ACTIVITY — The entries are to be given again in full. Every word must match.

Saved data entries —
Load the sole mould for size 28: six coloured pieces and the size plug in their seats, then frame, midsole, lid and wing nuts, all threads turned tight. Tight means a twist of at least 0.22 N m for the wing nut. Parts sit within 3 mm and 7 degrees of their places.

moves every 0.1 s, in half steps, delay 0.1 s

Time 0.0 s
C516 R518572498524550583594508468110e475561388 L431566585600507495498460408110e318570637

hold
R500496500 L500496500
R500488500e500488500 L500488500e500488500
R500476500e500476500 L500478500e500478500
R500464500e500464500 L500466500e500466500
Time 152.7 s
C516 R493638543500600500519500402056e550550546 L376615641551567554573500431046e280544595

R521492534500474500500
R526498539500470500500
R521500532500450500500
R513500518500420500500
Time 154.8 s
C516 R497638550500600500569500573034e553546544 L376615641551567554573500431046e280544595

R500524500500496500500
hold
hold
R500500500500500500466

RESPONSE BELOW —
Load the sole mould for size 28: six coloured pieces and the size plug in their seats, then frame, midsole, lid and wing nuts, all threads turned tight. Tight means a twist of at least 0.22 N m for the wing nut. Parts sit within 3 mm and 7 degrees of their places.

moves every 0.1 s, in half steps, delay 0.1 s

Time 0.0 s
C516 R518572498524550583594508468110e475561388 L431566585600507495498460408110e318570637

hold
R500496500 L500496500
R500488500e500488500 L500488500e500488500
R500476500e500476500 L500478500e500478500
R500464500e500464500 L500466500e500466500
Time 152.7 s
C516 R493638543500600500519500402056e550550546 L376615641551567554573500431046e280544595

R521492534500474500500
R526498539500470500500
R521500532500450500500
R513500518500420500500
Time 154.8 s
C516 R497638550500600500569500573034e553546544 L376615641551567554573500431046e280544595

R500524500500496500500
hold
hold
R500500500500500500466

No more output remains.